Sunday evening, Eric Garcetti will be sworn in as mayor of Los Angeles. He's been fairly quiet since his May election, but that doesn't mean he hasn't been working behind the scenes on the transition into his new role.
For six weeks, a tight knit circle of advisers has been preparing Garcetti. They’ve pored over 2,000 applications for jobs and commission appointments, and they’ve held listening tours throughout the city.
"There’s learning that goes on during the transition. Not just planning, but also a tremendous amount of learning," said Robin Kramer, who served as chief of staff to mayors Richard Riordan and Antonio Villaraigosa.
The transition is an important time because it allows a mayor-elect to think about the culture of his office, according to Kramer.
"For the mayor and his staff, what does that look like for us?" she said. "Every one of our city leaders has approached that somewhat differently."
And style may be the first hint as to what Angelenos can expect from Mayor Garcetti. He didn’t give any major policy talks during the transition, and his only personnel announcement was the selection of Ana Guerrero as his chief of staff. That’s a contrast to Villaraigosa, who stocked his transition team with big names and made high-profile appearances throughout the city.
"Eric Garcetti is very low key, would not like a larger-than-life event and, of course, this is what we’re seeing," said Jaime Regalado, emeritus professor of political science at Cal State L.A.
Even after July 1, a Garcetti advisor says it could be weeks – maybe even months – before Angelenos see major policy announcements from the mayor’s office. But that doesn’t mean there won’t be things to look for in Garcetti’s first 100 days or so in office.
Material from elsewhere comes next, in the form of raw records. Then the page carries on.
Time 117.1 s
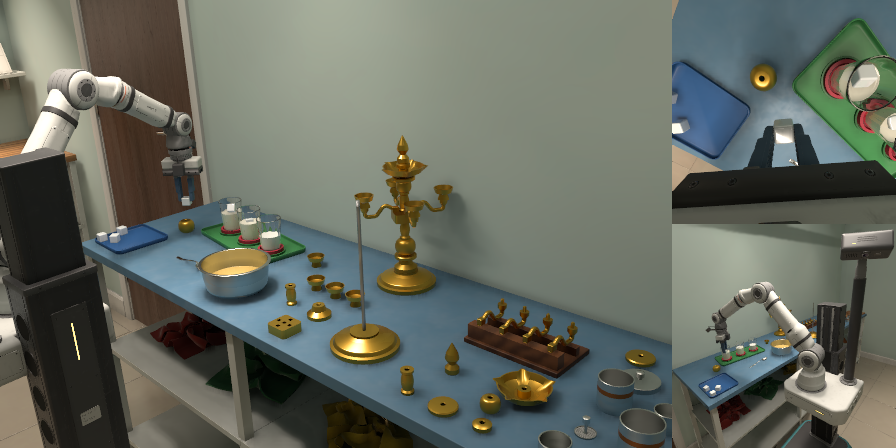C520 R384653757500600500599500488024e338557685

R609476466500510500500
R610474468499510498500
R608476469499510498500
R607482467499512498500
"We will have a feel for his priorities," Regalado said. "What he’s going to be doing, how much of a manager indeed he intends to be, at least for his first year or two. And then his selections for people to fill major commission appointments."
Rich Llewellyn is heading the Garcetti transition team. He says Angelenos are helping set the new mayor’s priorities, by focusing on jobs. The new mayor will have the advantage of a healthy city budget and an improving local economy. While there will be enormous demands on Garcetti's time and attention in just a few days, Llewellyn said he’s not making any hasty decisions.
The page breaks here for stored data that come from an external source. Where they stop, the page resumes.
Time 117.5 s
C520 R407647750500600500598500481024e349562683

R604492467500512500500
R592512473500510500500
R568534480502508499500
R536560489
"We talked to the people who were involved in the Riordan, Hahn and Villaraigosa transitions, and one of the things they all said to us was, do not try to do everything by July 1," Llewellyn said. "You will make mistakes by doing things too fast. Better to be careful than speedy."
Llewellyn has known the mayor-elect since his father was district attorney. He says the two men share a similar style:
"One, they are truly decent people. They are collaborative and listeners and — something that isn’t always apparent, because they’re sort of nice guys who try to work with you — [they have] absolute backbones of steel."
Eric Garcetti's inauguration is set for 6 p.m. on Sunday.